20 September 2024

When it comes to tackling climate change, keeping materials and products in the economy for as long as possible would be one solution. This came to be known as a circular model, as opposed to a linear model, which goes in a straight line from raw material to waste.

The European Commission adopted the new circular economy action plan (CEAP) in March 2020, with the aim to make the circular economy a reality in the EU. Meanwhile, in Thailand it is slowly taking shape. Moreloop, a Bangkok-based start-up, is making strides towards turning the circular economy into a fact and has built an online marketplace for the purchase of surplus fabric from factories

Surplus fabric used to be known as dead-stock. This term has a negative connotation and customers felt that these raw materials had to be defective. Surplus fabric in garment industry mainly results from up to 10% extra fabric being ordered for each customer’s order, for contingencies during the manufacturing process. Embroidery thread and buttons are also common waste in industrial production and up to 25% of the fabric is wasted during the cutting process.

Buyers would sometimes purchase those fabrics in bulk at waste prices from textile mills, but it was more common for factories to store the fabrics in their warehouses, since it wasn’t lucrative to sell them.

From left to right, Thamonwan Virodchaiyan and Amorpol Huvanandana

Thamonwan Virodchaiyan is a second-generation garment manufacturer, whose family own a textile mill in Bangkok. After seeing all the leftover fabric piling up in the warehouses, she started looking for solutions to the waste problem in the textile industry.

“It became my pain point, I wanted to do something about it, because we did export products for European brands, so the fabric was of high quality. I just felt bad if we had to throw it away or destroy it or keep it until it’s not possible to use it anymore,” she says.

She joined forces with Amorpol Huvanandana, who has experience with digital marketplaces and banking. Together, they founded Moreloop.

“I wanted to make a change, become a change maker regarding waste material. It’s a subject that fascinates me. When I was younger, I learned that plastic takes 450 years to break down, so I used to have nightmares about waste taking over the world. In fewer than 30 years, that happened. So, I wanted to find a solution and one of the solutions I had heard of, which is interesting, is the circular economy. I wanted to test this concept by using the digital economy and digital systems to infuse this idea and to see whether it can happen,” Amorpol says.

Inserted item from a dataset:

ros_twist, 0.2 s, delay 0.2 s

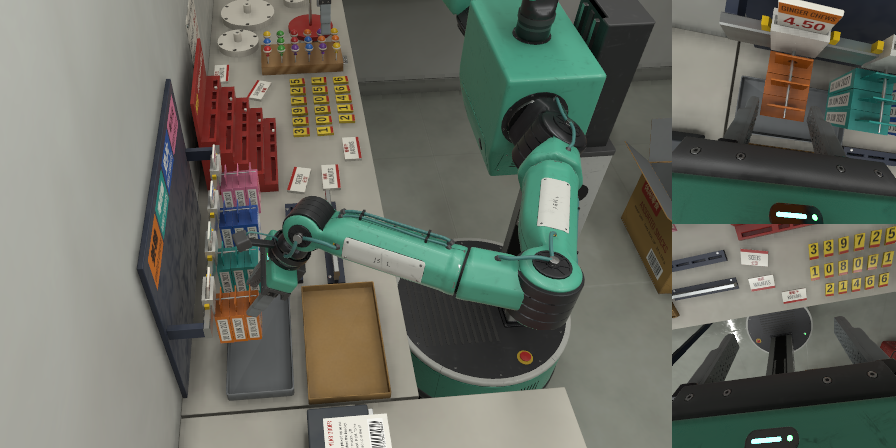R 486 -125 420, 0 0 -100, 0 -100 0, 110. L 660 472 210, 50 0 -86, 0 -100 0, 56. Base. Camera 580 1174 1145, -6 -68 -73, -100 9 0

The ideology of Moreloop seems attractive but, in reality, customers question the quality of surplus materials. Thamonwan emphasised that the communication with clients, who are unfamiliar with surplus material, is crucial.

“We face some difficulties when we communicate with buyers. Why can’t they have their pantone colour? Why can’t they have an exact product from their design? Using the leftovers is limited in terms of colour, quality and quantity of the fabric we have. I have to show them what the real leftovers in Moreloop are like. Customers are curious about the fabric quality. It means that the fabric and the products that we offer must be of the quality for which they are looking.’’

Both co-founders have worked on over four hundred orders for corporate uniforms, which is one of Moreloop’s main revenue streams. Focusing on the quality of their 3,000 different types of waste fabric and making products based on them when an order requires it, they have engaged in a process called “upcycling”, in which a company reuses discarded or waste material and gives it a new value.

The start-up has digitalised surplus fabrics from seventy different factories. Their inventory has well over one million yards of fabric. Around 10 tons, or about thirty thousand yards of fabric were used through the platform last year, and that volume has been growing by as much as 30% each year. The company’s objective is to prevent 1 million kilograms of CO2 from being released into the atmosphere by 2024.

In Thailand, there are around 33 million tons of industrial waste generated each year. It will take time for a circular industry to grow and be able to make full use of that waste. As of now, there are only a few pioneers in the market, but Amorpol and Thamonwan hope to see an equilibrium achieved between the linear and circular economies.